After takeoff, when aperitifs had been served and they were both comfortably ensconced in the sumptuous, pod-like seats facing each other, Eddie wasted no time updating his client.

“Mrs. Bao, I was in contact with London just before boarding. Your son has been stabilized. The surgery to repair his punctured spleen was completely successful, and now the orthopedic team can take over.”

“Oh thank all the gods.” Bao Shaoyen sighed, easing back in her seat for the first time.

“We’ve already lined up the top reconstructive plastic surgeon in London—Dr. Peter Ashley—and he will be in the operating room alongside the orthopedic team attending to your son.”

“My poor boy,” Bao Shaoyen said, her eyes getting moist.

“Your son was very lucky.”

“And the British girl?”

“The girl is still in surgery. But I’m sure she will pull through just fine,” Eddie said, putting on his peppiest smile.

? ? ?

Barely thirty minutes earlier, Eddie had been on another plane parked in a private hangar at Beijing Capital International Airport, taking in the grim details during a hastily arranged crisis-management meeting with Mr. Tin, the gray-haired head of security for the Bao family, and Nigel Tomlinson, his bank’s Asia chief. The two men had climbed aboard the Learjet as soon as it landed, huddling over Nigel’s laptop while an associate in London gave the latest update via secure-feed videoconference.

“Carlton is out of surgery now. He was quite a bit banged up, but being in the driver’s seat with his airbag and everything, he actually suffered the least injuries. But with the English girl, it’s touch and go—she’s still in a coma, and they’ve relieved the swelling in the brain, but that’s all they can do for now.”

“And the other girl?” Mr. Tin asked, squinting at the small pixilated pop-up window.

“We’re told she died on impact.”

Nigel sighed. “And she was Chinese?”

“We believe so, sir.”

Eddie shook his head. “What a fucky, fucky mess. We need to track down the next of kin immediately, before they are contacted by the authorities.”

“How do you even fit three people into a Ferrari?” Nigel asked.

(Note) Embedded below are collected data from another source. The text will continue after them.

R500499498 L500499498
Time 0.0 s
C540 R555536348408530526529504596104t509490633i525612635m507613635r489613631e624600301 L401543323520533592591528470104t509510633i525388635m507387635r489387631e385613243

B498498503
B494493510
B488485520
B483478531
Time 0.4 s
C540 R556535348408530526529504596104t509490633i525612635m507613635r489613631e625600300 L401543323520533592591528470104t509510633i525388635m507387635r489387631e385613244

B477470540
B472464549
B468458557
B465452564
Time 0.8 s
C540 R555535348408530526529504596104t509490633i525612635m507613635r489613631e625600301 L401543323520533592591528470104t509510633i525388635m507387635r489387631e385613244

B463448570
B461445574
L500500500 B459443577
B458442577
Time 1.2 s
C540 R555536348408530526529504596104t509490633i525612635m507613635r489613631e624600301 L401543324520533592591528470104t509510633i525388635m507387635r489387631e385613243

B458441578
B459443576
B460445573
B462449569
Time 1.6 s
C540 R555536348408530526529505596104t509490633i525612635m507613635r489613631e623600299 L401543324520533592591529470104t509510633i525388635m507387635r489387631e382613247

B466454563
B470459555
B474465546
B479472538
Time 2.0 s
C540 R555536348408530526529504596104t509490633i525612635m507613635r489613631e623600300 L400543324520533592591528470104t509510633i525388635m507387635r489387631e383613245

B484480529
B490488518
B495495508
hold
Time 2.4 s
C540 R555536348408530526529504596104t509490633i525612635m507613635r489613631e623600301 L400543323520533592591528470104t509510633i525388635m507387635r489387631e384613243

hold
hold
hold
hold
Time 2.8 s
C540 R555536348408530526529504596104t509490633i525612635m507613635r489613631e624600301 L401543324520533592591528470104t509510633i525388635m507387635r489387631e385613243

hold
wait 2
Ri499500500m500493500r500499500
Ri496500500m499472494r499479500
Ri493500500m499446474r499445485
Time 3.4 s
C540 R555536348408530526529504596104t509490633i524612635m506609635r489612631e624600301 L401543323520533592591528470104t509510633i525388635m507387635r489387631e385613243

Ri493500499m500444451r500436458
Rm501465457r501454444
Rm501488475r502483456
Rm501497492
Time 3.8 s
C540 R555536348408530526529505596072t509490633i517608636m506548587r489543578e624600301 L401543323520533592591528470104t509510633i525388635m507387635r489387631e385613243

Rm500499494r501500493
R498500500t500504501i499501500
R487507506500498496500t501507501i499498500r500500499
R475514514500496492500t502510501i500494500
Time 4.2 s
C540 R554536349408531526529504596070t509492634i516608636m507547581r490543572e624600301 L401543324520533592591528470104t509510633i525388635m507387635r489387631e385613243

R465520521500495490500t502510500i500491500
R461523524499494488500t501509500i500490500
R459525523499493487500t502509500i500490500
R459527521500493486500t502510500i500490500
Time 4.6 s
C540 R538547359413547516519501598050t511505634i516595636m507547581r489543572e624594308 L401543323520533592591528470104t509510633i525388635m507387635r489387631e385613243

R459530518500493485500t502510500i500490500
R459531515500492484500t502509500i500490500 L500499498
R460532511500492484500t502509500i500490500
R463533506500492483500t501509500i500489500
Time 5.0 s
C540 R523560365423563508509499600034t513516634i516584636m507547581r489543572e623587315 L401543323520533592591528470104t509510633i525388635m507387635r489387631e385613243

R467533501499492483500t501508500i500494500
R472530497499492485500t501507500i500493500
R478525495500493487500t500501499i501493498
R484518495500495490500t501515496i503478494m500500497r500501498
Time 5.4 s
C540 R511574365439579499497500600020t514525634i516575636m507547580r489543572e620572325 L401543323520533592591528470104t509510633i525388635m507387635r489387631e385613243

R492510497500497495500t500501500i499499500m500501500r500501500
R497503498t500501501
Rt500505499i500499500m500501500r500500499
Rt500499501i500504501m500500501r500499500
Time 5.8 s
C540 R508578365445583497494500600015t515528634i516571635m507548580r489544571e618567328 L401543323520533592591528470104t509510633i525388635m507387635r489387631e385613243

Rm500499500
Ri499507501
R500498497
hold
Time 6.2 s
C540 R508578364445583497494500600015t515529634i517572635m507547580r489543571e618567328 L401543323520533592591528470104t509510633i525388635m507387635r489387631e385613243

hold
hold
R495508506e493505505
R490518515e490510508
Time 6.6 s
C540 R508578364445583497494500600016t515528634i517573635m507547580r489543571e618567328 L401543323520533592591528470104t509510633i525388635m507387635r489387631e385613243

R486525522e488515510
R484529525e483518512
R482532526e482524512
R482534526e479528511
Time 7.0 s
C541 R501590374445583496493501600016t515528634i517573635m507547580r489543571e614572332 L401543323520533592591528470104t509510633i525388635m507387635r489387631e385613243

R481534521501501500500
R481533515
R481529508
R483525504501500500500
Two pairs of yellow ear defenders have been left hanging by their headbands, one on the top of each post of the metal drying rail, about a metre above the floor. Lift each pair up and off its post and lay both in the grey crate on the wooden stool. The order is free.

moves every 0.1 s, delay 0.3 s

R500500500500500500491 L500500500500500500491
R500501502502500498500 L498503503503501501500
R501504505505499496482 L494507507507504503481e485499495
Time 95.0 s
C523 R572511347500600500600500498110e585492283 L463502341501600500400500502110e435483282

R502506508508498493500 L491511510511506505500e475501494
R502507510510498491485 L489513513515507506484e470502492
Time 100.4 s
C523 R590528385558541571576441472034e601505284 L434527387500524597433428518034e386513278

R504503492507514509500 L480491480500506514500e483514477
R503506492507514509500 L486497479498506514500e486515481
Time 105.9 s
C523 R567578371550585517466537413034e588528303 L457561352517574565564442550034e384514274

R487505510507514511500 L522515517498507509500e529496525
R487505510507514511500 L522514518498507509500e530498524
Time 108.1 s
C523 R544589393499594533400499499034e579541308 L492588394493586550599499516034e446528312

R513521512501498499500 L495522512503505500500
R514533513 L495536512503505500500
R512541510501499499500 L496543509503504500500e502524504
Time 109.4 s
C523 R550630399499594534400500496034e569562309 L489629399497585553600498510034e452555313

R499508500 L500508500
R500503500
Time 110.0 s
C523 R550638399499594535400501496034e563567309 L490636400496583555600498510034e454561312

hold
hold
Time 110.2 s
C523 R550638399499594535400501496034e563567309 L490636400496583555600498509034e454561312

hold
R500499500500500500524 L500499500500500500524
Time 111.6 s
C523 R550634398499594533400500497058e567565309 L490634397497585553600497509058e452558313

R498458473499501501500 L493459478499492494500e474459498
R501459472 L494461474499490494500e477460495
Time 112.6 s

Mr. Tin twirled his phone nervously on the lacquered walnut console. “Carlton Bao’s father is on a state visit to Canada with the premier of China, and nothing must interrupt him. My orders from Mrs. Bao are that no hint of any scandal must ever reach his ears. He must never know about the dead girl. Do you understand? There is too much at stake—given his political position—and it is an especially sensitive time with the big once-in-a-decade changeover in party leadership happening right now.”

“Of course, of course,” Nigel assured him. “We will say that the white girl was his girlfriend. As far as the father is concerned, there was only one girl in the car.”

“Why does Mr. Bao even need to know about the white girl? Don’t worry, Mr. Tin. I have handled much worse dealing with some of those sheikhs’ children,” Eddie boasted.